JWT Secret Configuration

Built-in auth now requires JWT_SECRET to be set before the server starts.

Supported sources:

  1. Environment variable: JWT_SECRET=your_secret_here
  2. .env file in your project root: JWT_SECRET=your_secret_here

The runtime no longer generates a random fallback secret, so tokens remain valid across restarts and multi-instance deployments only when you provide an explicit secret.

Example login:

curl -X POST http://localhost:8080/api/auth/login \
  -H "Content-Type: application/json" \
  -d '{"email": "admin@example.com", "password": "password123"}'

User Management

The library provides two methods for creating admin users:

1. Environment Variables (Non-Interactive)

Set these environment variables before starting your application:

ADMIN_EMAIL=admin@example.com
ADMIN_PASSWORD=securepassword
ADMIN_TENANT_ID=1

After the built-in auth schema has been migrated, ensure_admin_exists can create the first admin user automatically with these credentials.
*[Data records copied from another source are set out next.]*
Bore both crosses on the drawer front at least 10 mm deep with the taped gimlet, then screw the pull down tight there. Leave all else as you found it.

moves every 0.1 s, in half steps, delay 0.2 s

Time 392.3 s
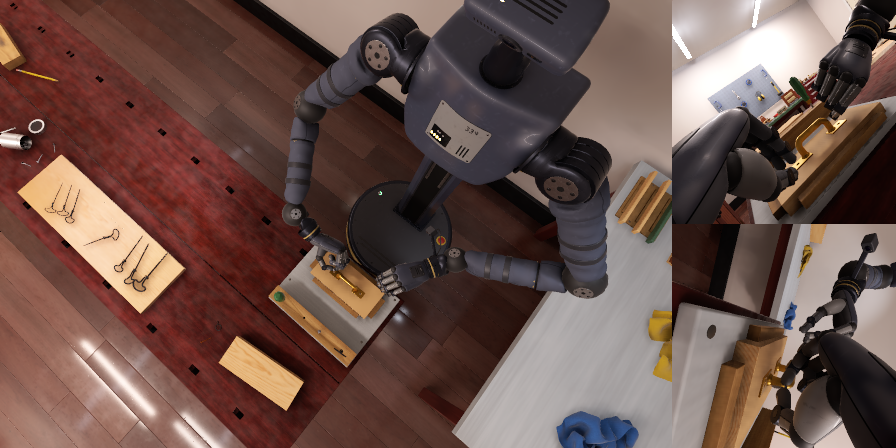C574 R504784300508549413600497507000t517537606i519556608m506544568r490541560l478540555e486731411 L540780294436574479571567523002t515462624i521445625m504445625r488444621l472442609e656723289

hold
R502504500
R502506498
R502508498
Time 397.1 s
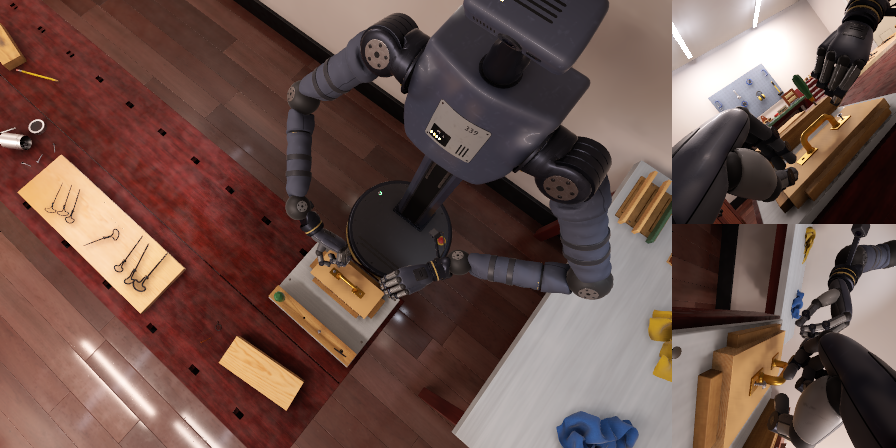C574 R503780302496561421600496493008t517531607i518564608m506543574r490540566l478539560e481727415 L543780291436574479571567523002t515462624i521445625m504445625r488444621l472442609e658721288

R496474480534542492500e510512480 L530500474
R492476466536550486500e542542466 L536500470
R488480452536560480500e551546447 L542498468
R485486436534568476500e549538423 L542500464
If the user table also has numeric claim columns such as tenant_id, org_id, or claim_workspace_id, ensure_admin_exists now reads matching ADMIN_<COLUMN_NAME> variables and stores them on the admin row too.

2. CLI Tool (Interactive)

The library includes a CLI tool for managing your API, with specific commands for user management:

# Generate a migration for the built-in auth schema
vsr migrate auth --output migrations/0000_auth.sql

# Emit a standalone Rust server project from a bare .eon service
vsr server emit --input api.eon --output-dir generated-api

# Build a server binary directly from a bare .eon service
vsr build api.eon --release

# Setup wizard with interactive prompts
vsr setup

# Create an admin user
vsr create-admin

# Create an admin with specific credentials
vsr create-admin --email admin@example.com --password securepassword

# Check database status including admin users
vsr check-db

# Generate a .env template file
vsr gen-env

The CLI tool provides a secure way to set up admin users with password confirmation and validation.

When you run vsr from a directory containing exactly one .eon file, commands such as setup, create-admin, check-db, and gen-env now auto-discover that service and derive the default database URL from it.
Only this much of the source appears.